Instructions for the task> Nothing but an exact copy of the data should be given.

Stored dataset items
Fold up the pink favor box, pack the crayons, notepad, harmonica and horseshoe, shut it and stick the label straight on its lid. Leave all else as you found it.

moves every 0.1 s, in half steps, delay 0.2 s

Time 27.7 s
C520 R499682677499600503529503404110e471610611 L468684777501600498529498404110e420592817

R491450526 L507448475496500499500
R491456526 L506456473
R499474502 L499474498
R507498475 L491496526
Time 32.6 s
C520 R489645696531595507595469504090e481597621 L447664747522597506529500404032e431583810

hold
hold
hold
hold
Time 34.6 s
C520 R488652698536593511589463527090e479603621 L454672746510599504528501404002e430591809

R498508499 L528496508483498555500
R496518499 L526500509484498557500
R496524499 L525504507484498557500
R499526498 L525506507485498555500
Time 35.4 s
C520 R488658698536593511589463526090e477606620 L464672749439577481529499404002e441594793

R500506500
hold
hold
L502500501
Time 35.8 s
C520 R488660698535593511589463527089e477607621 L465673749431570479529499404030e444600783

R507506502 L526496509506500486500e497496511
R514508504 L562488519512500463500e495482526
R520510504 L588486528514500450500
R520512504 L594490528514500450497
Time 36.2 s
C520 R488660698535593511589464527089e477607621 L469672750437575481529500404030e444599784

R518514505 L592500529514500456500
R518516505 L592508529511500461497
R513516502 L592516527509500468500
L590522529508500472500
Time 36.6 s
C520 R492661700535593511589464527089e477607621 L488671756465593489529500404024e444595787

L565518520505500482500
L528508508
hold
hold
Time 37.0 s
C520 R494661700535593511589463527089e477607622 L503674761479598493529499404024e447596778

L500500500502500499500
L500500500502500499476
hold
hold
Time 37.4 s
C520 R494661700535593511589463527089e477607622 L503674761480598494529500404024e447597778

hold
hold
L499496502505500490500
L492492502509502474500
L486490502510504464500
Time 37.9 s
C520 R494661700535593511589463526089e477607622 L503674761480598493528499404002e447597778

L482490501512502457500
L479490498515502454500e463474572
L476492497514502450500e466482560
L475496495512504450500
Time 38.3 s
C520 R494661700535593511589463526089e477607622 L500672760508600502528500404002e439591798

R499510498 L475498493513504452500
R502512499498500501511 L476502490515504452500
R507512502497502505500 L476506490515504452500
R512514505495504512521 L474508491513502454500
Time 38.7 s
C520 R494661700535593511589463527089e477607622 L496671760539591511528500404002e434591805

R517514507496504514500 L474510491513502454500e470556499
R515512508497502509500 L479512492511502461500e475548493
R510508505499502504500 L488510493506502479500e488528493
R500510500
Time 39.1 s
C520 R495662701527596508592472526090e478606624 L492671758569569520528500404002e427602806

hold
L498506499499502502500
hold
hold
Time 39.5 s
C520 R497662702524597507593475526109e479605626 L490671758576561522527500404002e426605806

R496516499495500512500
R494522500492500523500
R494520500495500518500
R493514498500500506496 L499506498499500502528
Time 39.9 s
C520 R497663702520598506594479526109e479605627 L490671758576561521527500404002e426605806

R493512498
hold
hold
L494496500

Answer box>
Fold up the pink favor box, pack the crayons, notepad, harmonica and horseshoe, shut it and stick the label straight on its lid. Leave all else as you found it.

moves every 0.1 s, in half steps, delay 0.2 s

Time 27.7 s
C520 R499682677499600503529503404110e471610611 L468684777501600498529498404110e420592817

R491450526 L507448475496500499500
R491456526 L506456473
R499474502 L499474498
R507498475 L491496526
Time 32.6 s
C520 R489645696531595507595469504090e481597621 L447664747522597506529500404032e431583810

hold
hold
hold
hold
Time 34.6 s
C520 R488652698536593511589463527090e479603621 L454672746510599504528501404002e430591809

R498508499 L528496508483498555500
R496518499 L526500509484498557500
R496524499 L525504507484498557500
R499526498 L525506507485498555500
Time 35.4 s
C520 R488658698536593511589463526090e477606620 L464672749439577481529499404002e441594793

R500506500
hold
hold
L502500501
Time 35.8 s
C520 R488660698535593511589463527089e477607621 L465673749431570479529499404030e444600783

R507506502 L526496509506500486500e497496511
R514508504 L562488519512500463500e495482526
R520510504 L588486528514500450500
R520512504 L594490528514500450497
Time 36.2 s
C520 R488660698535593511589464527089e477607621 L469672750437575481529500404030e444599784

R518514505 L592500529514500456500
R518516505 L592508529511500461497
R513516502 L592516527509500468500
L590522529508500472500
Time 36.6 s
C520 R492661700535593511589464527089e477607621 L488671756465593489529500404024e444595787

L565518520505500482500
L528508508
hold
hold
Time 37.0 s
C520 R494661700535593511589463527089e477607622 L503674761479598493529499404024e447596778

L500500500502500499500
L500500500502500499476
hold
hold
Time 37.4 s
C520 R494661700535593511589463527089e477607622 L503674761480598494529500404024e447597778

hold
hold
L499496502505500490500
L492492502509502474500
L486490502510504464500
Time 37.9 s
C520 R494661700535593511589463526089e477607622 L503674761480598493528499404002e447597778

L482490501512502457500
L479490498515502454500e463474572
L476492497514502450500e466482560
L475496495512504450500
Time 38.3 s
C520 R494661700535593511589463526089e477607622 L500672760508600502528500404002e439591798

R499510498 L475498493513504452500
R502512499498500501511 L476502490515504452500
R507512502497502505500 L476506490515504452500
R512514505495504512521 L474508491513502454500
Time 38.7 s
C520 R494661700535593511589463527089e477607622 L496671760539591511528500404002e434591805

R517514507496504514500 L474510491513502454500e470556499
R515512508497502509500 L479512492511502461500e475548493
R510508505499502504500 L488510493506502479500e488528493
R500510500
Time 39.1 s
C520 R495662701527596508592472526090e478606624 L492671758569569520528500404002e427602806

hold
L498506499499502502500
hold
hold
Time 39.5 s
C520 R497662702524597507593475526109e479605626 L490671758576561522527500404002e426605806

R496516499495500512500
R494522500492500523500
R494520500495500518500
R493514498500500506496 L499506498499500502528
Time 39.9 s
C520 R497663702520598506594479526109e479605627 L490671758576561521527500404002e426605806

R493512498
hold
hold
L494496500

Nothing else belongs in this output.